The provincial offenses that fall under the new process are Part 1 offences, which include some driving infractions, commercial vehicle infractions, and small Ministry of Natural Resources and Ministry of Environment offences, to name a few.

“No criminal, no drug offences, even some of the more serious traffic infractions do not qualify, this is only for Part 1. For offences we have Part 1, Part 2 and Part 3; Part 3 is offences where we give them a notice to go to court, like suspended driving,” continued Sgt. Webb.

Sgt. Webb wasn’t sure how the point system for licences would be addressed in this system, but Mr. Palonen said the POA is waiting for a review to be done by the Justice of the Peace.

In terms of policing costs, Sgt. Webb told council 51 percent of the OPP wages and benefits is covered by the province, and the other 49 percent is what is divided between the municipalities in the province.

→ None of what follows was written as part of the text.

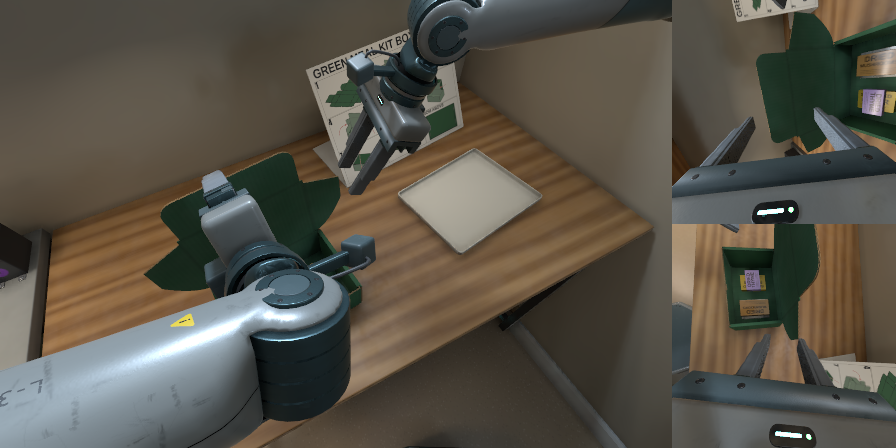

“The first thing they do is look at Manitoulin Island as a whole. The formula is: how many officers are necessary to ensure the residents of the Island are getting full service for every 24-hour period, there would be two officers available. Not necessarily two officers working, but there always has to be one officer available 24 hours a day to service the community,” he explained. “Then they look at geography––how many kilometres there are that need to be covered on highways and secondary roads on Manitoulin Island, and they look at certain calls for service like criminal cases, sudden deaths, missing persons, automobile accidents and investigations.”

“That goes into the formula and they come up with how many officers are required for Manitoulin Island,” said Sgt. Webb. Then the OPP look at the provincial side, he said. Manitoulin Island has 28 OPP officers. Using one officer as an example, consider support: there’s clerical staff, administrative costs, caretakers, building maintenance, fuel for cars. All of this is considered support, not to mention utilities (hydro, water, telephone bills), he told council.

“The way it works out with Manitoulin as a whole is just under 50 percent for wages and benefits for officers paid by municipalities,” said Sgt. Webb. Of the 49 percent paid by municipalities, 85 percent is in wages and benefits and 15 percent is support.

“Once they find out what Manitoulin Island owes as a whole, they divide it between the eight municipalities. A similar formula is used to divide the estimated cost between each municipality,” Sgt. Webb said. He pointed out the total bill for Burpee-Mills in 2011 was approximately $61,000.

“The thing I want to get across and what I will be speaking about again is, say you have an investigation in Evansville and all of a sudden you see 40 OPP officers for a missing person, and they’re dressed in their military gear, you don’t pay one cent, except for our officers,” he said.

Also, extra foot patrol, RIDE program, spot checks and seatbelt checks; any proactive police work has no fluctuation to the cost to the municipality according to the sergeant.

What municipalities pay for is the reactive work like fatalities. If there’s an investigation for two or three days, these costs impact the community financially. “This is why we do the proactive work, so we prevent the reactive work. First and foremost is public safety,” added the sergeant.